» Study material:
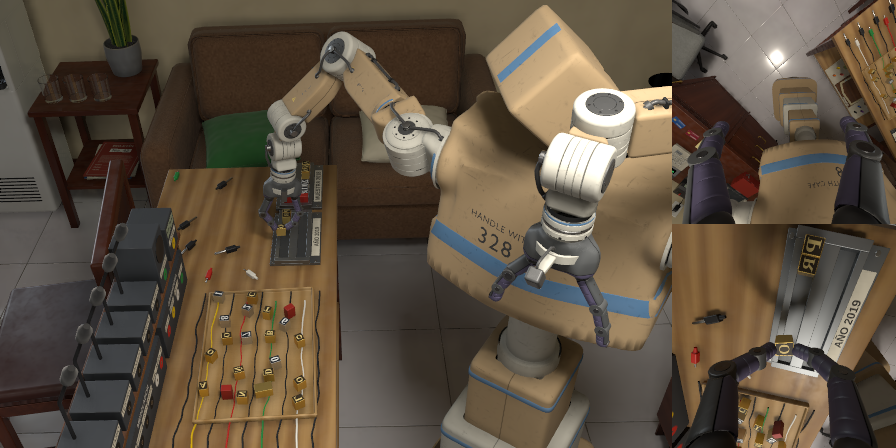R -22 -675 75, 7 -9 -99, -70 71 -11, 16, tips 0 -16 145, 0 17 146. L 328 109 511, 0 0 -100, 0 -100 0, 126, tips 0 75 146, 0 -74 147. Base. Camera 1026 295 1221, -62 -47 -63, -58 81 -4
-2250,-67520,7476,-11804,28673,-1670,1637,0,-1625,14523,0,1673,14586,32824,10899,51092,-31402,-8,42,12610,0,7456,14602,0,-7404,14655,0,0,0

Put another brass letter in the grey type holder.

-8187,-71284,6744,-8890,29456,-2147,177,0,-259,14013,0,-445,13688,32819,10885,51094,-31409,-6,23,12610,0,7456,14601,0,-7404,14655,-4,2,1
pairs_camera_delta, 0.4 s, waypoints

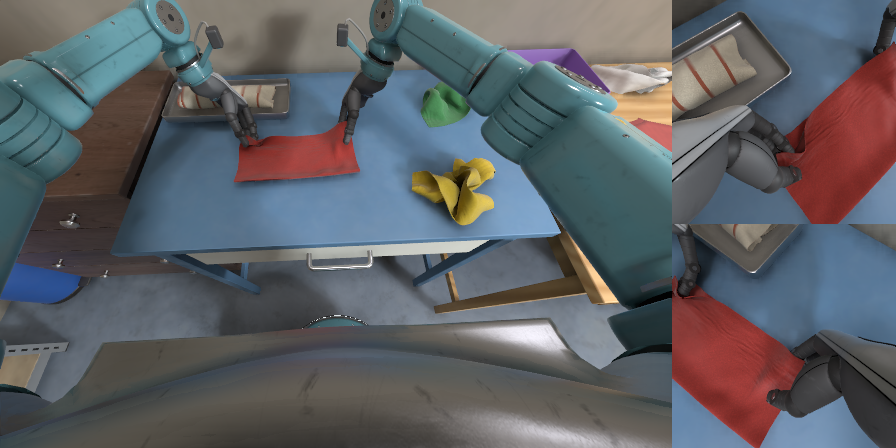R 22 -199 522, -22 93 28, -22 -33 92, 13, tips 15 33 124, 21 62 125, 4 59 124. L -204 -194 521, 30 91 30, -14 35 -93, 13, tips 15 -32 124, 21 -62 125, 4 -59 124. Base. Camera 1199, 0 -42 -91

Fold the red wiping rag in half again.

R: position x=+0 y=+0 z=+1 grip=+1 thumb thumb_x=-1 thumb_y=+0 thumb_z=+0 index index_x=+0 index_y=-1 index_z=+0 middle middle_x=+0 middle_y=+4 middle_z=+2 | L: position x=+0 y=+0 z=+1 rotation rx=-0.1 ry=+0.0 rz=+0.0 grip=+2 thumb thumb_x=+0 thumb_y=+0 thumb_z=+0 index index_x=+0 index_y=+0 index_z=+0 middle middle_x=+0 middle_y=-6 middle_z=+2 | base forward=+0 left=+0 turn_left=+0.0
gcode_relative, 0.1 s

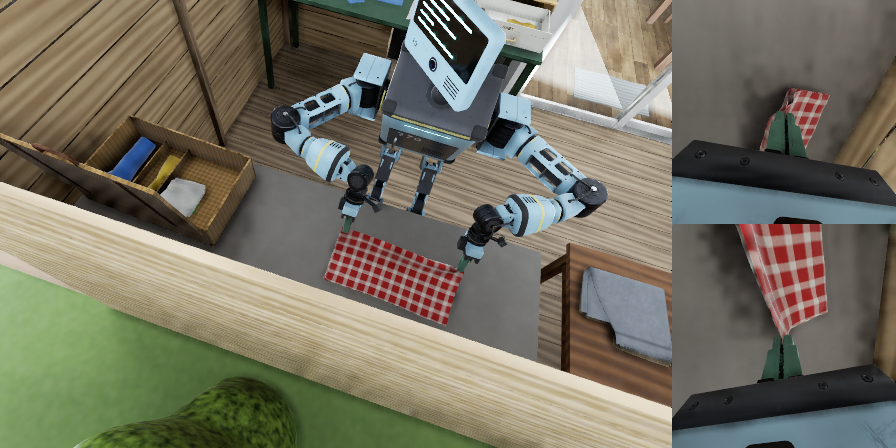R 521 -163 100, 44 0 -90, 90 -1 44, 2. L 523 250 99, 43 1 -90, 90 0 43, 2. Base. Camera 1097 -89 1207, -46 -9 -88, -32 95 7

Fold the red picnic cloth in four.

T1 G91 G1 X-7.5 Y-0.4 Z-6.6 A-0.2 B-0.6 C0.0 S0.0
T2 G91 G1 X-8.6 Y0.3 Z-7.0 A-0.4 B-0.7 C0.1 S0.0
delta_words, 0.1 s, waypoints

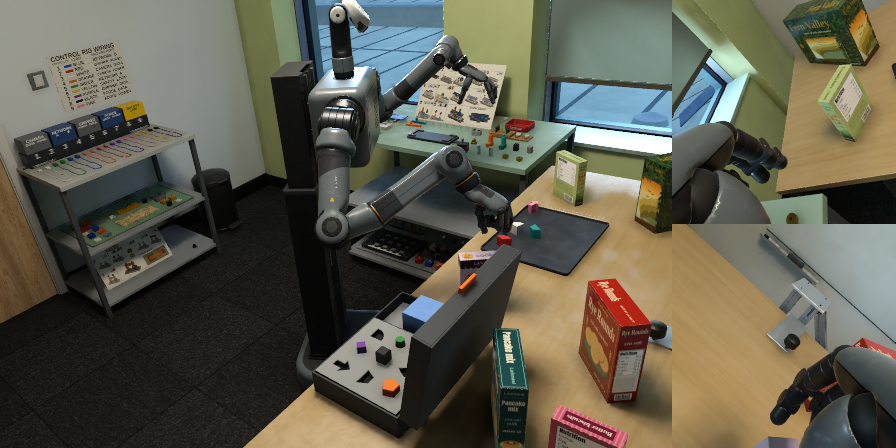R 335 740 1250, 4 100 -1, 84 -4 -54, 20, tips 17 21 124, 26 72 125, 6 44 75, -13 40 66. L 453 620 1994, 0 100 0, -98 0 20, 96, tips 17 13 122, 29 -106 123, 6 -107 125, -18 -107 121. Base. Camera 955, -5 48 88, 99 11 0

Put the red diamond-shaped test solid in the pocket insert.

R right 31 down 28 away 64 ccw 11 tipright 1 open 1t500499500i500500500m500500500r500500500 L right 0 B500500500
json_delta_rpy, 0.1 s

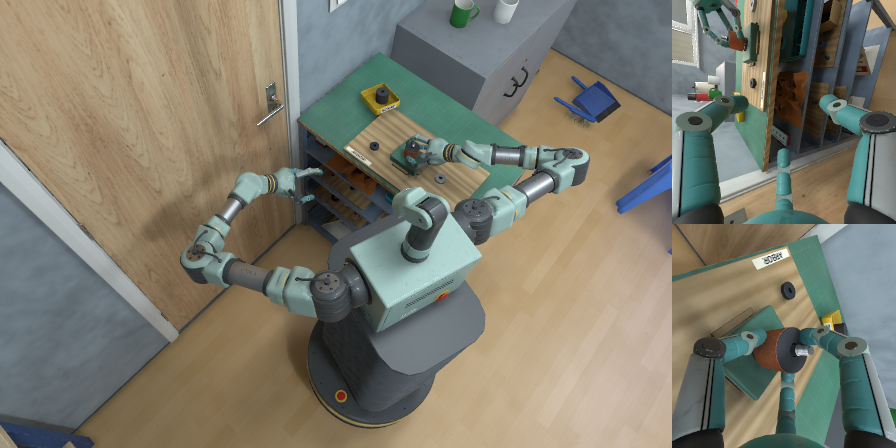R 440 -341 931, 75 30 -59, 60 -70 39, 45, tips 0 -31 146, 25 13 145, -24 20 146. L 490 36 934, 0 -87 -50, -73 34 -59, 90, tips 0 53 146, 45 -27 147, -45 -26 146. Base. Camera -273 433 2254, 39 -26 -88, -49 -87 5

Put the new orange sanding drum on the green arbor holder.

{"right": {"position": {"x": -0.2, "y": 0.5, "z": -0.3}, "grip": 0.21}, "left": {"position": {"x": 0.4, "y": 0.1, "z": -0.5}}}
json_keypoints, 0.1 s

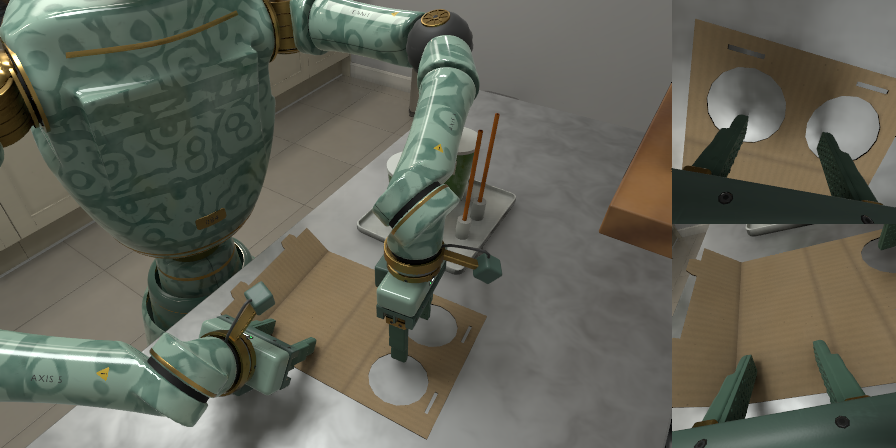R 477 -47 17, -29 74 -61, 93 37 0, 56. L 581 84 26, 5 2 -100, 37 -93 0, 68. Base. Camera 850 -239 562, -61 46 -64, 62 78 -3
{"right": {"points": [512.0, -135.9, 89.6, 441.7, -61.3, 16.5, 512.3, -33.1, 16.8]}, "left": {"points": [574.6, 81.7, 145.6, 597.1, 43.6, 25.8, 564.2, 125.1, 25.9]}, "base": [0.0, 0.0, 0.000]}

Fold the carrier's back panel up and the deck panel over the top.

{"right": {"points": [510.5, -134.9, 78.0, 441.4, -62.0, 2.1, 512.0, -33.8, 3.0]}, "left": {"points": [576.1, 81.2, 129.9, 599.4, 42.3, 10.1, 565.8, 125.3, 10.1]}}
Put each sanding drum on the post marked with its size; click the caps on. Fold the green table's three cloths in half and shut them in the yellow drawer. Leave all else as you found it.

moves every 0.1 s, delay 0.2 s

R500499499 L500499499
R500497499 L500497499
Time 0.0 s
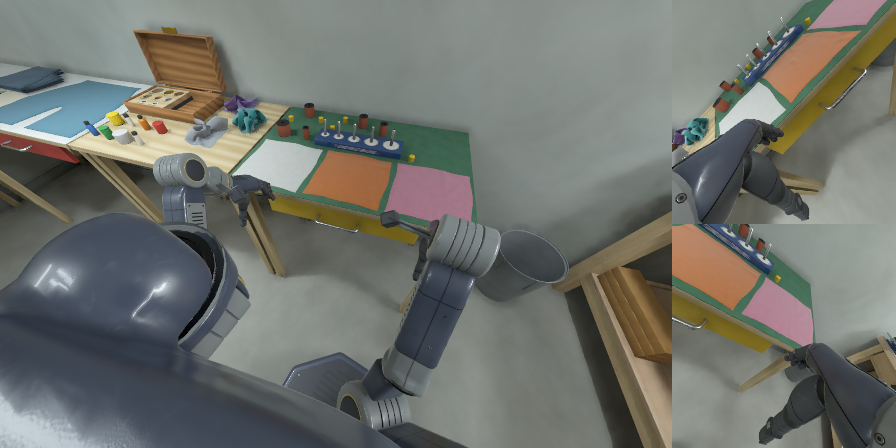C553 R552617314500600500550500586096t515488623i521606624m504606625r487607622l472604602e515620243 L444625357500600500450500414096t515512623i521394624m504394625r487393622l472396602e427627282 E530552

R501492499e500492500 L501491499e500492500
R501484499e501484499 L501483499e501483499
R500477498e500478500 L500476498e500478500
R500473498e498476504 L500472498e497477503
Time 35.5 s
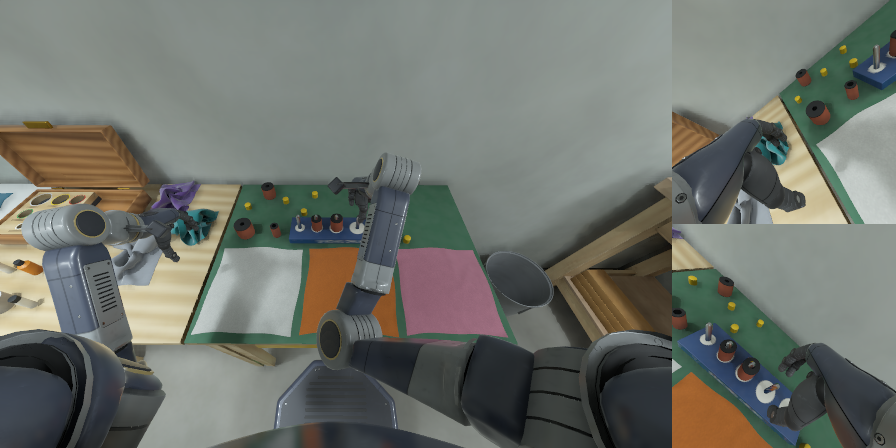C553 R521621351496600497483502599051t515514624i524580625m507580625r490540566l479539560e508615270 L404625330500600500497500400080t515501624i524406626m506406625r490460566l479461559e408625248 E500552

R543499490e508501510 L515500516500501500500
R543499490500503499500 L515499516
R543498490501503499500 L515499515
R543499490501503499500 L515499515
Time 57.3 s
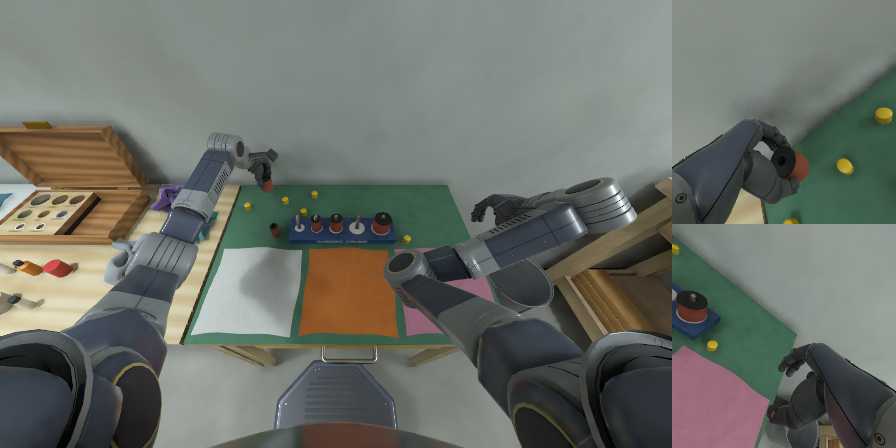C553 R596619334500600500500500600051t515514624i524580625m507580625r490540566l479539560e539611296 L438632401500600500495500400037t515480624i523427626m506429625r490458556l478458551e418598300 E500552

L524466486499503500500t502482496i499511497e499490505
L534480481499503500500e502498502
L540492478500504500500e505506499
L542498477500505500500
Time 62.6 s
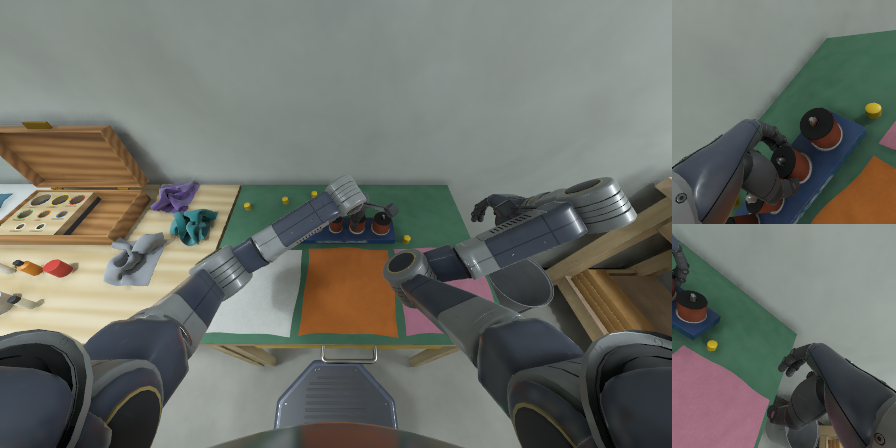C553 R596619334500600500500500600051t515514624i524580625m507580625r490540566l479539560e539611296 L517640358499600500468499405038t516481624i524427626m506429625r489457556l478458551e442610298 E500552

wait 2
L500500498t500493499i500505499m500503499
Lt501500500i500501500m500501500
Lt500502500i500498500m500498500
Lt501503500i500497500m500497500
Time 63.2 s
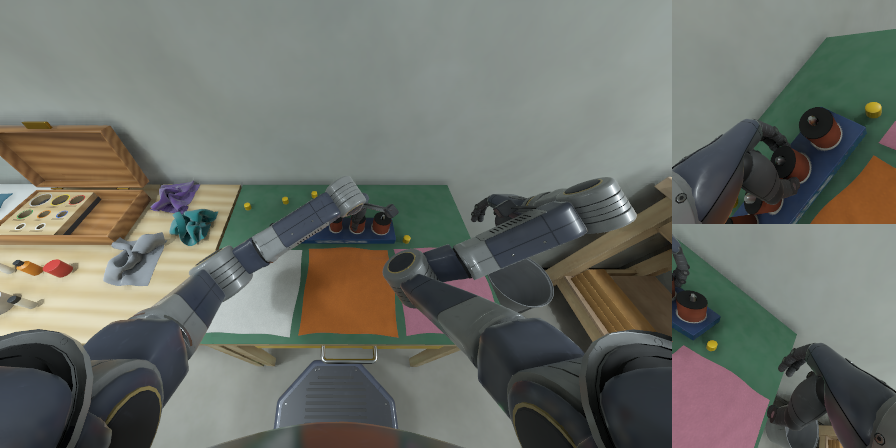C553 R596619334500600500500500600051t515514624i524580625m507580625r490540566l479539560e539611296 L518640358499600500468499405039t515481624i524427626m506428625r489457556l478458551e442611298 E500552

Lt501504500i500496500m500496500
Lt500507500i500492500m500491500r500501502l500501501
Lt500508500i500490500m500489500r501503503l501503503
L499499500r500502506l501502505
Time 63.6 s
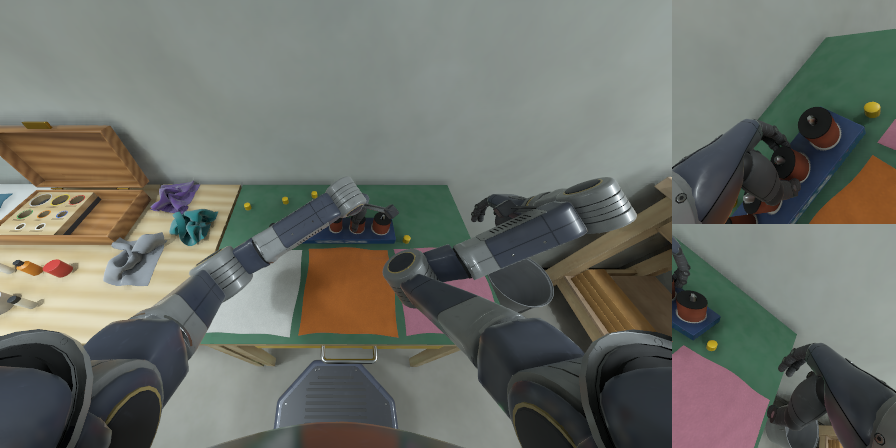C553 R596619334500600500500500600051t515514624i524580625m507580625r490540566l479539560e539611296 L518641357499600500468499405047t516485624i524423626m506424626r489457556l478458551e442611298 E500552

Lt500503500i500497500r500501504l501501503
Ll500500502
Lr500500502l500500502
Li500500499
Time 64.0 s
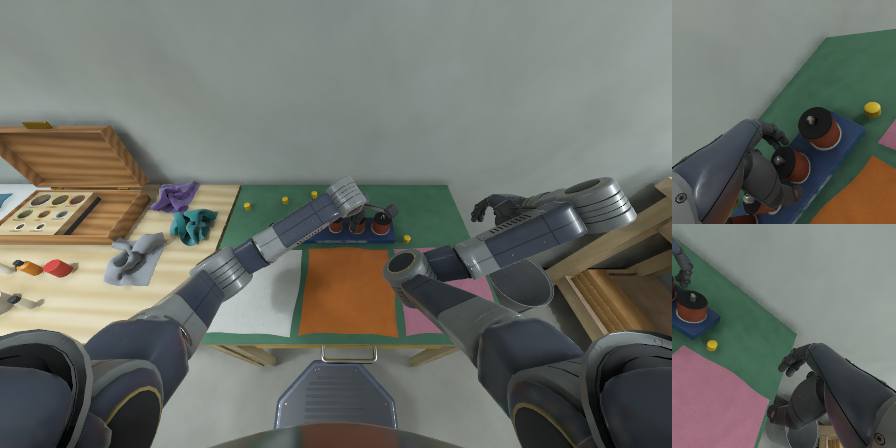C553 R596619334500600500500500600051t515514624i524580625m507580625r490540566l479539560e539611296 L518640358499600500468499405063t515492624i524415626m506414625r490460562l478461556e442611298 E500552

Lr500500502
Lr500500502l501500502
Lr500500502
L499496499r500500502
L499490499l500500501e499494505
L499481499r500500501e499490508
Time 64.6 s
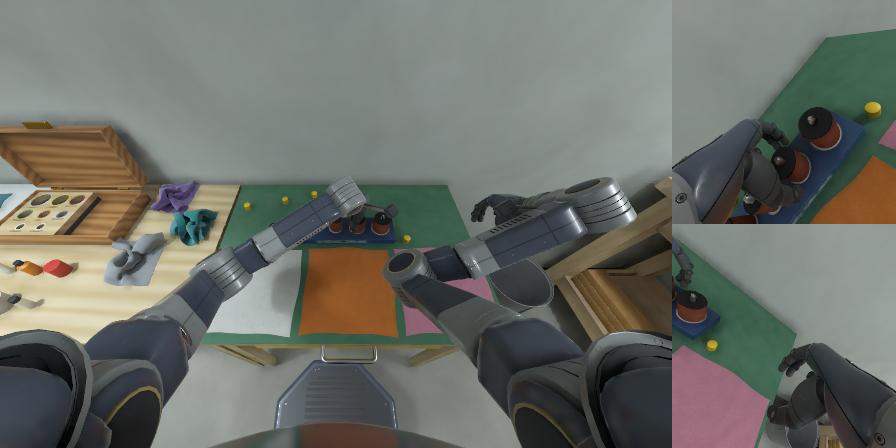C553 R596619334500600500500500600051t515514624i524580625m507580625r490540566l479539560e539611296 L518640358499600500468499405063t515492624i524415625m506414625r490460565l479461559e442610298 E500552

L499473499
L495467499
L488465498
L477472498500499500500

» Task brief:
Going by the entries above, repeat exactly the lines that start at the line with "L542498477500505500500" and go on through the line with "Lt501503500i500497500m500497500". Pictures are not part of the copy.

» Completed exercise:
L542498477500505500500
Time 62.6 s
C553 R596619334500600500500500600051t515514624i524580625m507580625r490540566l479539560e539611296 L517640358499600500468499405038t516481624i524427626m506429625r489457556l478458551e442610298 E500552

wait 2
L500500498t500493499i500505499m500503499
Lt501500500i500501500m500501500
Lt500502500i500498500m500498500
Lt501503500i500497500m500497500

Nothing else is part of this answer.